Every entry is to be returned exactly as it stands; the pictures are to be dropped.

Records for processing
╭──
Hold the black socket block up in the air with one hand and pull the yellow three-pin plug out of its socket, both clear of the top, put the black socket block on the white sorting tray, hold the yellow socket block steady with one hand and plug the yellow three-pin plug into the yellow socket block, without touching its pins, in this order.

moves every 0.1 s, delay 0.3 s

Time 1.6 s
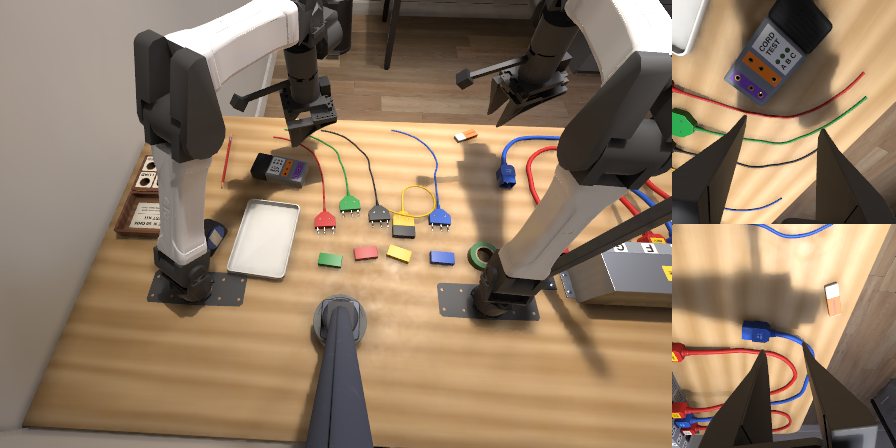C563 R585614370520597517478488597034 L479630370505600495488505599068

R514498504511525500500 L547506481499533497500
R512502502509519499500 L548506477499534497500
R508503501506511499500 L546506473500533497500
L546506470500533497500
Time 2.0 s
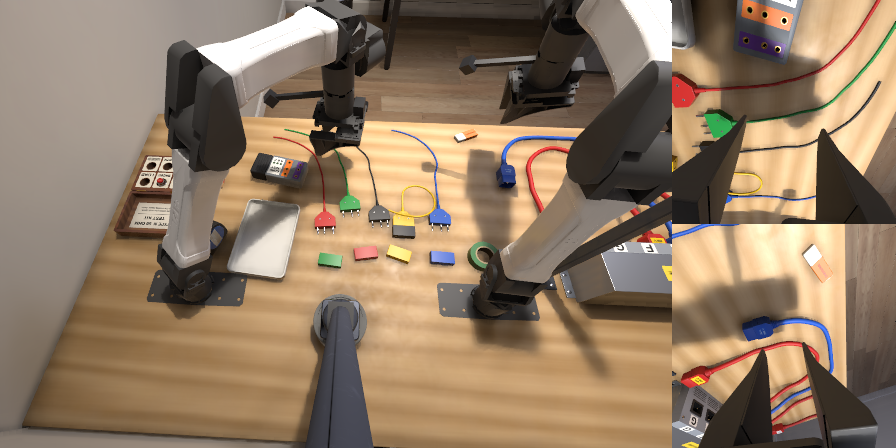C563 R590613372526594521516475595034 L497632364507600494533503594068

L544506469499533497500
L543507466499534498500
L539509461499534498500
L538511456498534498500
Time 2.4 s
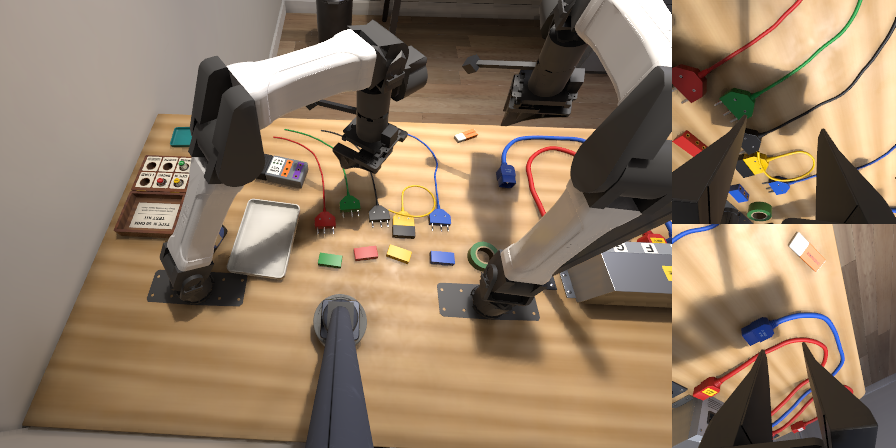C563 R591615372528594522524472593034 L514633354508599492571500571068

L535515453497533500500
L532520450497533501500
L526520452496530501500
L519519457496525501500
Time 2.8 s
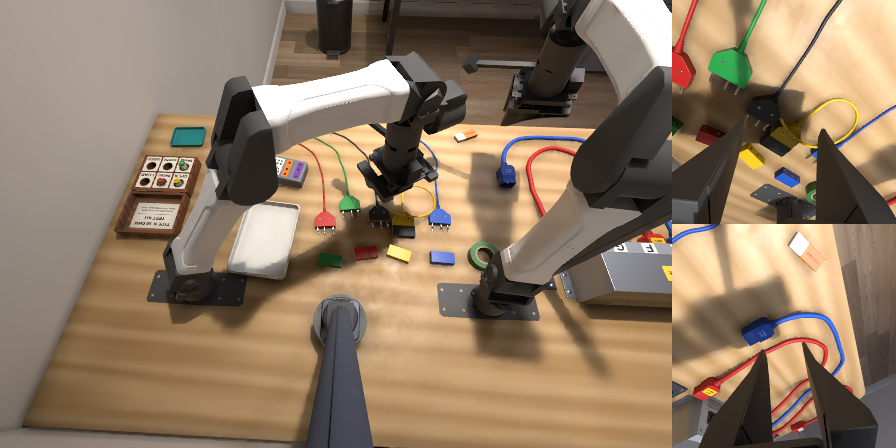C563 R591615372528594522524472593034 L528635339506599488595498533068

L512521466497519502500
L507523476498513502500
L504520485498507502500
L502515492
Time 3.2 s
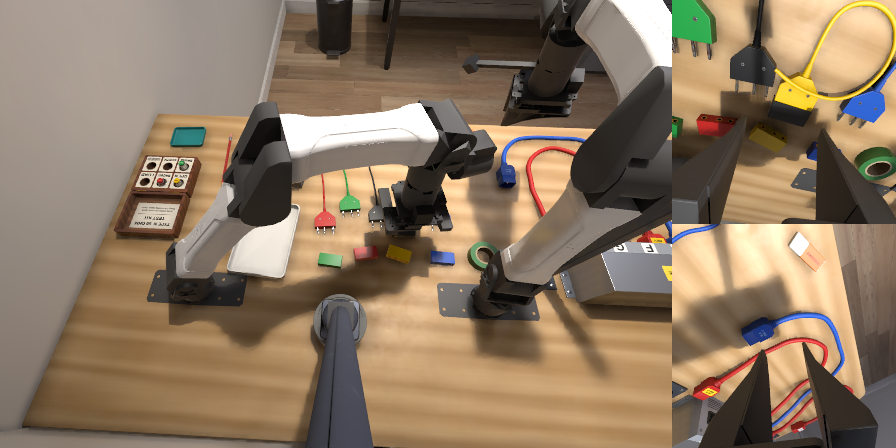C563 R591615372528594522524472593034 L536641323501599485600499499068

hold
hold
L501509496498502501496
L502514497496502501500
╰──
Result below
Hold the black socket block up in the air with one hand and pull the yellow three-pin plug out of its socket, both clear of the top, put the black socket block on the white sorting tray, hold the yellow socket block steady with one hand and plug the yellow three-pin plug into the yellow socket block, without touching its pins, in this order.

moves every 0.1 s, delay 0.3 s

Time 1.6 s
C563 R585614370520597517478488597034 L479630370505600495488505599068

R514498504511525500500 L547506481499533497500
R512502502509519499500 L548506477499534497500
R508503501506511499500 L546506473500533497500
L546506470500533497500
Time 2.0 s
C563 R590613372526594521516475595034 L497632364507600494533503594068

L544506469499533497500
L543507466499534498500
L539509461499534498500
L538511456498534498500
Time 2.4 s
C563 R591615372528594522524472593034 L514633354508599492571500571068

L535515453497533500500
L532520450497533501500
L526520452496530501500
L519519457496525501500
Time 2.8 s
C563 R591615372528594522524472593034 L528635339506599488595498533068

L512521466497519502500
L507523476498513502500
L504520485498507502500
L502515492
Time 3.2 s
C563 R591615372528594522524472593034 L536641323501599485600499499068

hold
hold
L501509496498502501496
L502514497496502501500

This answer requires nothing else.